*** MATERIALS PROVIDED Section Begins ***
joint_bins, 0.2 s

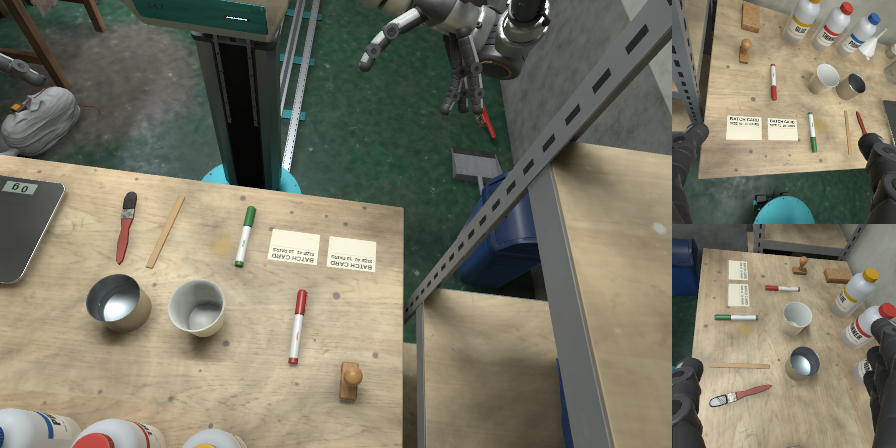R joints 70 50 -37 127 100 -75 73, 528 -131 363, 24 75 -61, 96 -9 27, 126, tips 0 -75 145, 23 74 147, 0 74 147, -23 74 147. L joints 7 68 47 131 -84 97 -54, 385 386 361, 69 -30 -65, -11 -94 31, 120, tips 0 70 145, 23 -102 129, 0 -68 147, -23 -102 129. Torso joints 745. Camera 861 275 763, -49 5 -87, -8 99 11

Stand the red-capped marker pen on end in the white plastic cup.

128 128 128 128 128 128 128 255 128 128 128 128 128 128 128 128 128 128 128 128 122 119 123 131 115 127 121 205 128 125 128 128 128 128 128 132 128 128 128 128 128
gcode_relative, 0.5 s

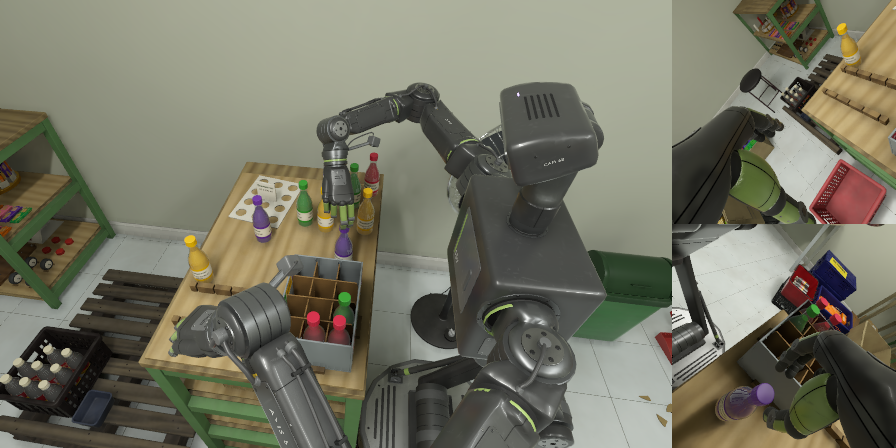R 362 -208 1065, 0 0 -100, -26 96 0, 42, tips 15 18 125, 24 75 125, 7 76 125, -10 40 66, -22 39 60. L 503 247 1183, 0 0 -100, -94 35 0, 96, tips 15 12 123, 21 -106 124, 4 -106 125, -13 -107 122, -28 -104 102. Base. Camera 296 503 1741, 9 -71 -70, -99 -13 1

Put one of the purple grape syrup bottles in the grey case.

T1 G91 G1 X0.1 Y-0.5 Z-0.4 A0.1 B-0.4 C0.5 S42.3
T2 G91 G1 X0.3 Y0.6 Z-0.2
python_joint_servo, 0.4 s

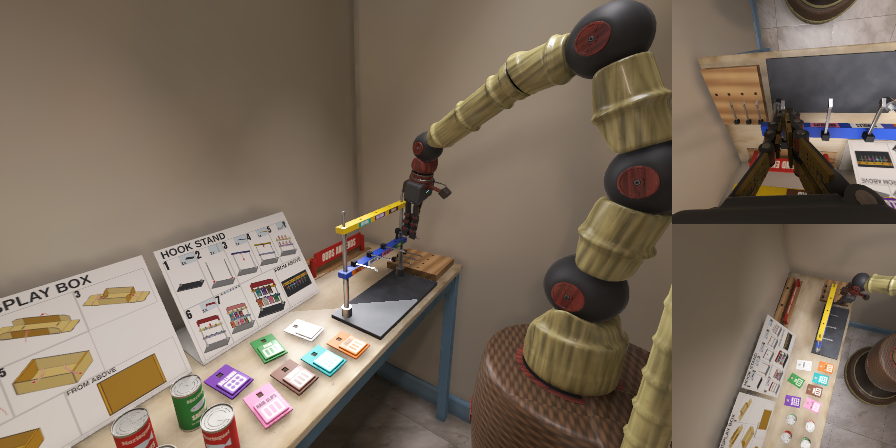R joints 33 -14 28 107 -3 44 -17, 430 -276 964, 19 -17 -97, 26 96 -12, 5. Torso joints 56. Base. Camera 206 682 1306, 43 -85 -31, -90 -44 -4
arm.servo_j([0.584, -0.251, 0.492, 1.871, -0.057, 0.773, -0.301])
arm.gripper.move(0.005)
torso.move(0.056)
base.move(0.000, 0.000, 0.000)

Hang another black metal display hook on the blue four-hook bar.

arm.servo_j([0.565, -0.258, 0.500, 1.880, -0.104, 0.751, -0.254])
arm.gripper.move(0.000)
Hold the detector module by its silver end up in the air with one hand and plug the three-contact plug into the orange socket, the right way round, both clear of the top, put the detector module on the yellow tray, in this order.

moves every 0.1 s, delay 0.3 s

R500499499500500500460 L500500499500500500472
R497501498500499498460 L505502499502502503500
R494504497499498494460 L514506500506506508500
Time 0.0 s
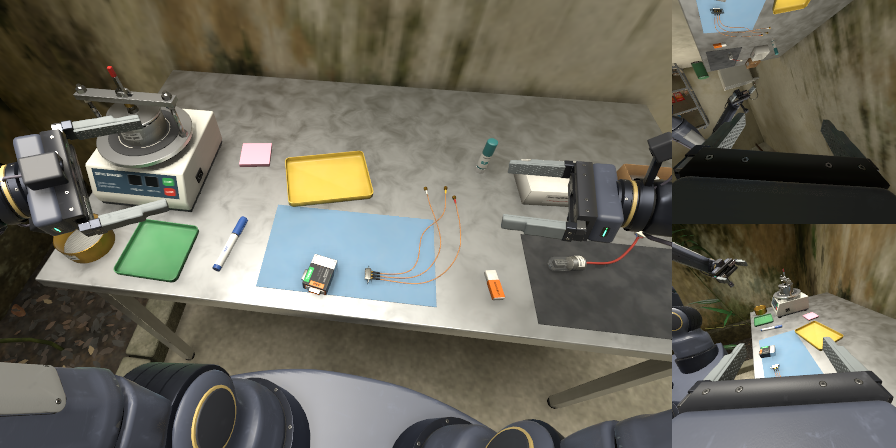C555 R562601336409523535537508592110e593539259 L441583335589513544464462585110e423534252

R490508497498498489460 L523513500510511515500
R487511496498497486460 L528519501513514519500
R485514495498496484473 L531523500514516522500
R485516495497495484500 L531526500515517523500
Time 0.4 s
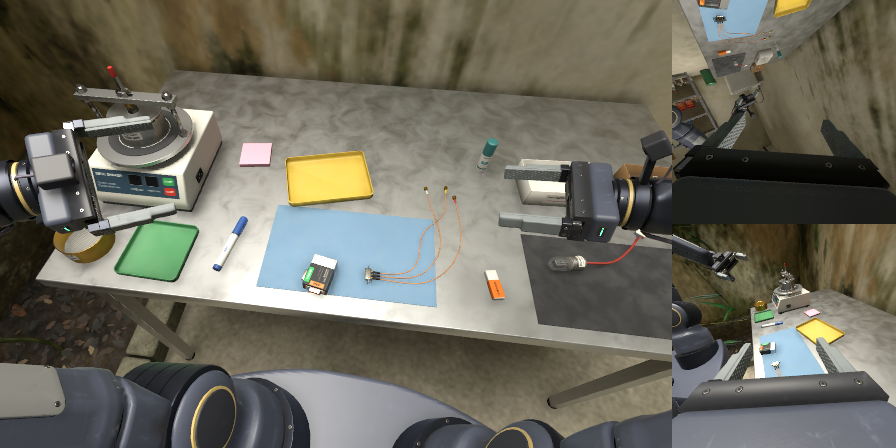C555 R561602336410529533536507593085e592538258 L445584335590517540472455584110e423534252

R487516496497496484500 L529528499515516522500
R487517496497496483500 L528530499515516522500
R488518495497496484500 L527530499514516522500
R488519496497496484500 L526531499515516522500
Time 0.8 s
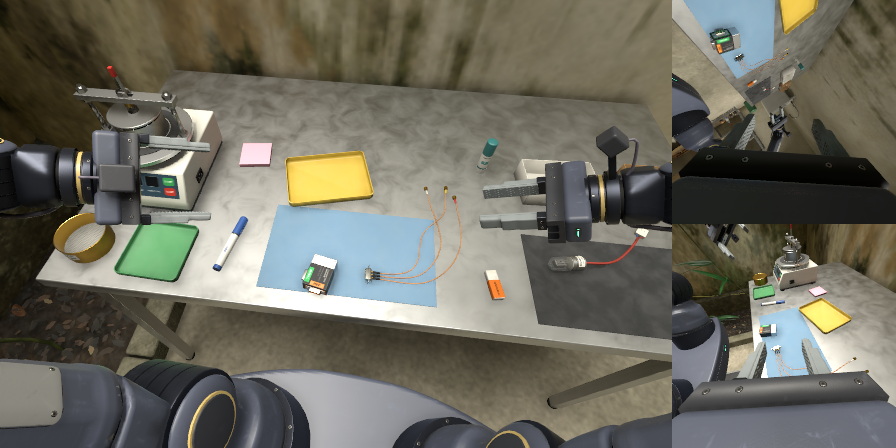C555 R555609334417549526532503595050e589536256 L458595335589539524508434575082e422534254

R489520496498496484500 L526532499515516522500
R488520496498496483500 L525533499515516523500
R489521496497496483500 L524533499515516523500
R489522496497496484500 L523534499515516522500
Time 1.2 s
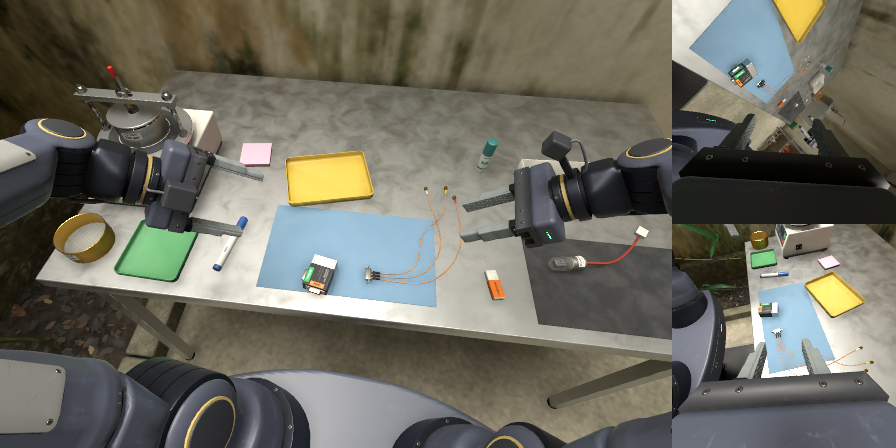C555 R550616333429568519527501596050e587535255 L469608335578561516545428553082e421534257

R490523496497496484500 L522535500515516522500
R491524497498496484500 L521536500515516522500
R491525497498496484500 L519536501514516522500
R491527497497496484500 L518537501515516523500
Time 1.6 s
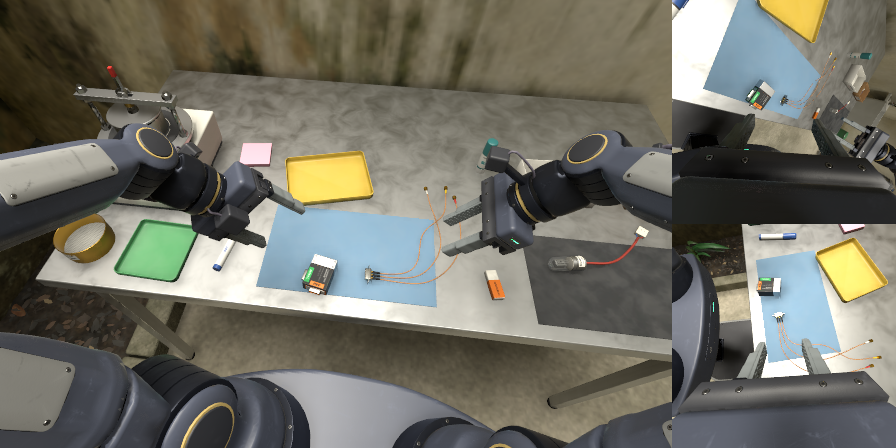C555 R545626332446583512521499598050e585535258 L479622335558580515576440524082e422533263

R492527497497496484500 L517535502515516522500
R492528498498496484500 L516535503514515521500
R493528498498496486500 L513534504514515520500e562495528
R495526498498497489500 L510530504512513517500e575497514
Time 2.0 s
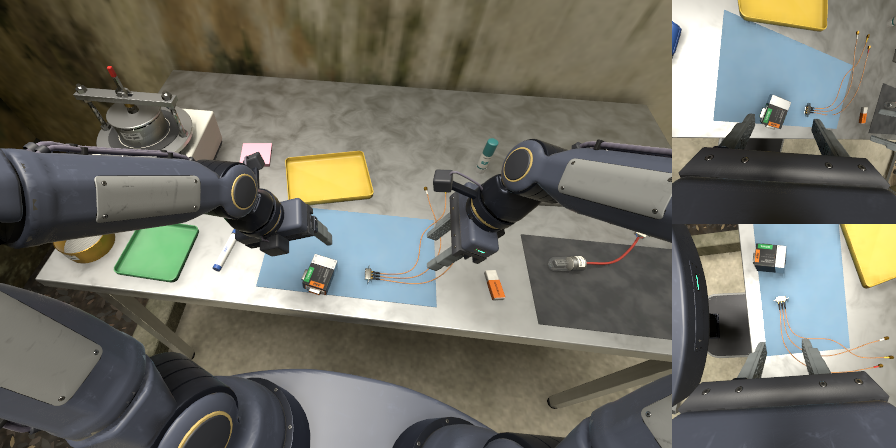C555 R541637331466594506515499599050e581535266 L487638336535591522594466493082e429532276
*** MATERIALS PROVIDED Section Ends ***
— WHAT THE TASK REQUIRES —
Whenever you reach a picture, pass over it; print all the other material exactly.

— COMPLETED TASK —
joint_bins, 0.2 s

R joints 70 50 -37 127 100 -75 73, 528 -131 363, 24 75 -61, 96 -9 27, 126, tips 0 -75 145, 23 74 147, 0 74 147, -23 74 147. L joints 7 68 47 131 -84 97 -54, 385 386 361, 69 -30 -65, -11 -94 31, 120, tips 0 70 145, 23 -102 129, 0 -68 147, -23 -102 129. Torso joints 745. Camera 861 275 763, -49 5 -87, -8 99 11

Stand the red-capped marker pen on end in the white plastic cup.

128 128 128 128 128 128 128 255 128 128 128 128 128 128 128 128 128 128 128 128 122 119 123 131 115 127 121 205 128 125 128 128 128 128 128 132 128 128 128 128 128
gcode_relative, 0.5 s

R 362 -208 1065, 0 0 -100, -26 96 0, 42, tips 15 18 125, 24 75 125, 7 76 125, -10 40 66, -22 39 60. L 503 247 1183, 0 0 -100, -94 35 0, 96, tips 15 12 123, 21 -106 124, 4 -106 125, -13 -107 122, -28 -104 102. Base. Camera 296 503 1741, 9 -71 -70, -99 -13 1

Put one of the purple grape syrup bottles in the grey case.

T1 G91 G1 X0.1 Y-0.5 Z-0.4 A0.1 B-0.4 C0.5 S42.3
T2 G91 G1 X0.3 Y0.6 Z-0.2
python_joint_servo, 0.4 s

R joints 33 -14 28 107 -3 44 -17, 430 -276 964, 19 -17 -97, 26 96 -12, 5. Torso joints 56. Base. Camera 206 682 1306, 43 -85 -31, -90 -44 -4
arm.servo_j([0.584, -0.251, 0.492, 1.871, -0.057, 0.773, -0.301])
arm.gripper.move(0.005)
torso.move(0.056)
base.move(0.000, 0.000, 0.000)

Hang another black metal display hook on the blue four-hook bar.

arm.servo_j([0.565, -0.258, 0.500, 1.880, -0.104, 0.751, -0.254])
arm.gripper.move(0.000)
Hold the detector module by its silver end up in the air with one hand and plug the three-contact plug into the orange socket, the right way round, both clear of the top, put the detector module on the yellow tray, in this order.

moves every 0.1 s, delay 0.3 s

R500499499500500500460 L500500499500500500472
R497501498500499498460 L505502499502502503500
R494504497499498494460 L514506500506506508500
Time 0.0 s
C555 R562601336409523535537508592110e593539259 L441583335589513544464462585110e423534252

R490508497498498489460 L523513500510511515500
R487511496498497486460 L528519501513514519500
R485514495498496484473 L531523500514516522500
R485516495497495484500 L531526500515517523500
Time 0.4 s
C555 R561602336410529533536507593085e592538258 L445584335590517540472455584110e423534252

R487516496497496484500 L529528499515516522500
R487517496497496483500 L528530499515516522500
R488518495497496484500 L527530499514516522500
R488519496497496484500 L526531499515516522500
Time 0.8 s
C555 R555609334417549526532503595050e589536256 L458595335589539524508434575082e422534254

R489520496498496484500 L526532499515516522500
R488520496498496483500 L525533499515516523500
R489521496497496483500 L524533499515516523500
R489522496497496484500 L523534499515516522500
Time 1.2 s
C555 R550616333429568519527501596050e587535255 L469608335578561516545428553082e421534257

R490523496497496484500 L522535500515516522500
R491524497498496484500 L521536500515516522500
R491525497498496484500 L519536501514516522500
R491527497497496484500 L518537501515516523500
Time 1.6 s
C555 R545626332446583512521499598050e585535258 L479622335558580515576440524082e422533263

R492527497497496484500 L517535502515516522500
R492528498498496484500 L516535503514515521500
R493528498498496486500 L513534504514515520500e562495528
R495526498498497489500 L510530504512513517500e575497514
Time 2.0 s
C555 R541637331466594506515499599050e581535266 L487638336535591522594466493082e429532276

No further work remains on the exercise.